Dr Simon Standing and Dr Kayla Parker, 24 February 2021
Contemporary British Housing – Dr Simon Standing
Architecture and urban development continue to hold a major fascination for me. In a new photographic series, which I'm referring to as Contemporary British Housing, I explore a fascination with the way in which a particular form of housing development has been appearing in the British landscape. A number of major developments have emerged in the late 20/early 21 century that draw on periods of architectural history and new planning and construction ideologies such as the New Urbanism movement. Within these developments there is a sense of accelerated place-making that I find fascinating, and at the heart of which are individual homes built in a variety of architectural styles from across the centuries, arriving in a matter of months.
Surveying the Laira – Dr Kayla Parker
A presentation by artist filmmaker, Kayla Parker, about her recent explorations with filmmaker and sound artist Stuart Moore, on foot and by kayak, of the Laira, the upper tidal estuary of the River Plym, on the south west coast of Britain.

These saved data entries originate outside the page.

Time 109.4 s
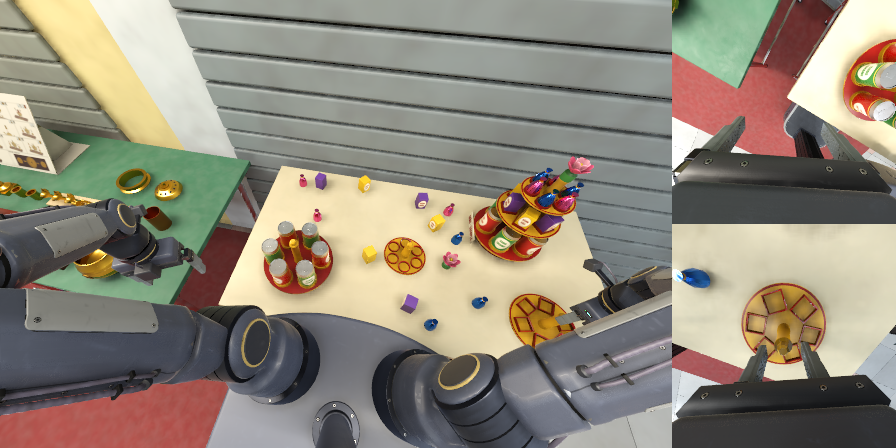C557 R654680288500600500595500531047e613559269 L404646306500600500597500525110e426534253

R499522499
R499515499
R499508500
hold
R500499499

Over the centuries, discharges from the tin mining and china clay works on nearby Dartmoor to the north have silted up the estuarine channel so it is now only navigable by small boats at high tide. From the early part of the 19th century, successive reclamation projects have reduced the width of the Laira, with embankments along the east and west sides of the estuary shore removing the large tidal creeks at Lipson Lake, Tothill Bay and Chelson Creek, and the more recent creation of Blagdon’s Meadow, designated a Country Wildlife Site.
Parker and Moore have been making work in the area around the Laira’s southern shoreline since 2004, using 16mm and 35mm film and digital technologies, and will reflect on the precarity of this zone of land, whose existence and habitats are threatened by encroaching tidal waters and the impacts of increased human activity.